Let’s say each month’s reward receipt was worth £1,250, so the total income over the year was £15,000. If the taxpayer has no self-employment income in the tax year, there will be the £1,000 trading allowance to offset against this miscellaneous income.
The acquisition cost of the USDC tokens received as an income reward is £15,000. When they are disposed of there will be a capital gains or capital loss, depending on the further change in value. There is unlikely to be much of a gain or loss on stablecoins though due to the minimal fluctuation in value.
Capital gain of £400,000 (£500,000 less original acquisition cost of £100,000) in the 23/24 tax year.
CGT of £80,000 (£400,000 at 20%) to pay for 23/24, due for payment to HMRC by 31 January 2025.
In total £80,000 CGT is paid on the 10 BTC on a total capital gain of £400,000. However, cashflow is improved where there is no transfer of beneficial ownership (see Example 2A) as half of this CGT did not have to be paid at the point of adding the collateral in 21/22.
If the collateral had been liquidated in March 2023, rather than being withdrawn, the 105,000 USDC loan is retained (so there is no disposal of the 105,000 USDC for CGT purposes upon liquidation).
As the 10 BTC which has been liquidated was not already disposed of for CGT purposes upon adding the collateral, there is now a CGT disposal of the 10 BTC upon liquidation.
Following the HMRC guidance, there is a capital gain of £100,000 in 22/23 upon liquidation, with CGT of £20,000 payable by 31 January 2024.
You are treated as selling the 10 BTC for £200,000, even though all you received nothing in return for giving up the collateral upon liquidation.
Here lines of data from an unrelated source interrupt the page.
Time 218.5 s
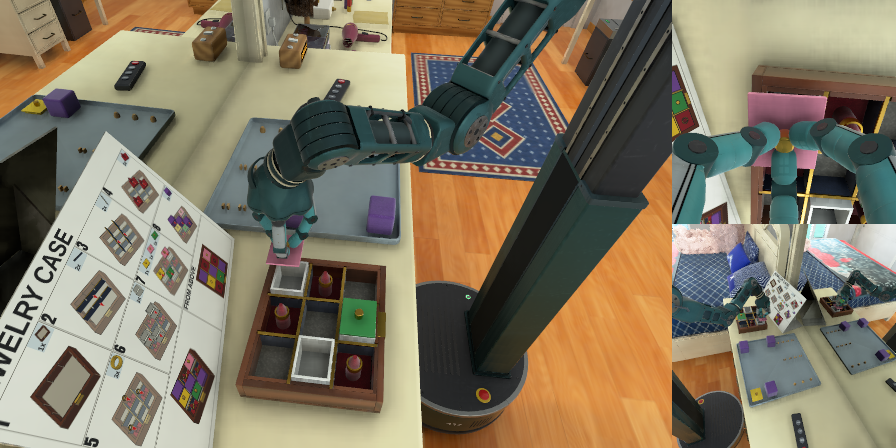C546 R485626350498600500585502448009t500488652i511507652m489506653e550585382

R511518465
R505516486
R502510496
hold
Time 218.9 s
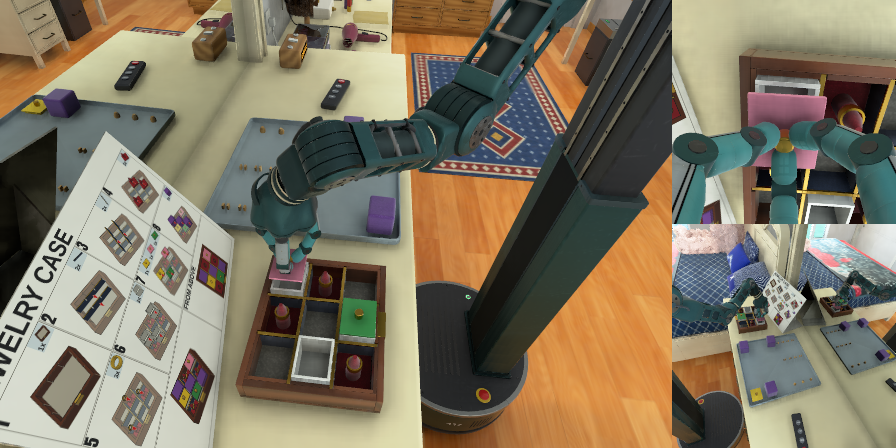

The 105,000 USDC loan has been retained upon liquidation, but this should not be viewed as consideration for the collateral given up; because the loan is treated as acquired for and sold at market value for tax purposes, with the effect that you are only subject to CGT on the appreciation or depreciation in value for the period that the loan is in your possession.
When following the HMRC guidance, the gain of £100,000 in this example and in Example 2D, where there is no transfer of beneficial ownership upon adding the collateral, is £200,000 more than in Example 2A and Example 2C. However nothing was received in exchange for the collateral in either example, and the £100,000 spent on the original purchase of the collateral is now lost in both cases. So it would seem logical that the overall tax position should be the same, regardless of whether or not beneficial ownership is transferred when the collateral is added.
If the HMRC guidance is not followed and alternatively the disposal proceeds upon liquidation in this situation are recorded as Nil (not market value as per the HMRC guidance), it realises a capital loss of £100,000, which is a true reflection of the loss by the taxpayer and seems to more fairly reflect the position.
It is recommended you seek professional tax advice regarding this matter, especially if you are considering taking a position that is not in agreement with HMRC's guidance.
- Adding collateral - no capital gains tax event
- Following HMRC guidance: Capital gain of £100,000 in 22/23 - £20,000 CGT payable by 31 January 2024. The gain arises as the market value at liquidation was £200,000 and this is notionally treated as the disposal proceeds and the original cost of £100,000 is deducted to arrive at a gain of £100,000.
- Possible alternative approach:Capital loss of £100,000 in 22/23 - £20,000 CGT reduction in 22/23 or future years (providing there are capital gains to offset). The £100,000 net capital loss is the cost of the original 10 BTC which was liquidated.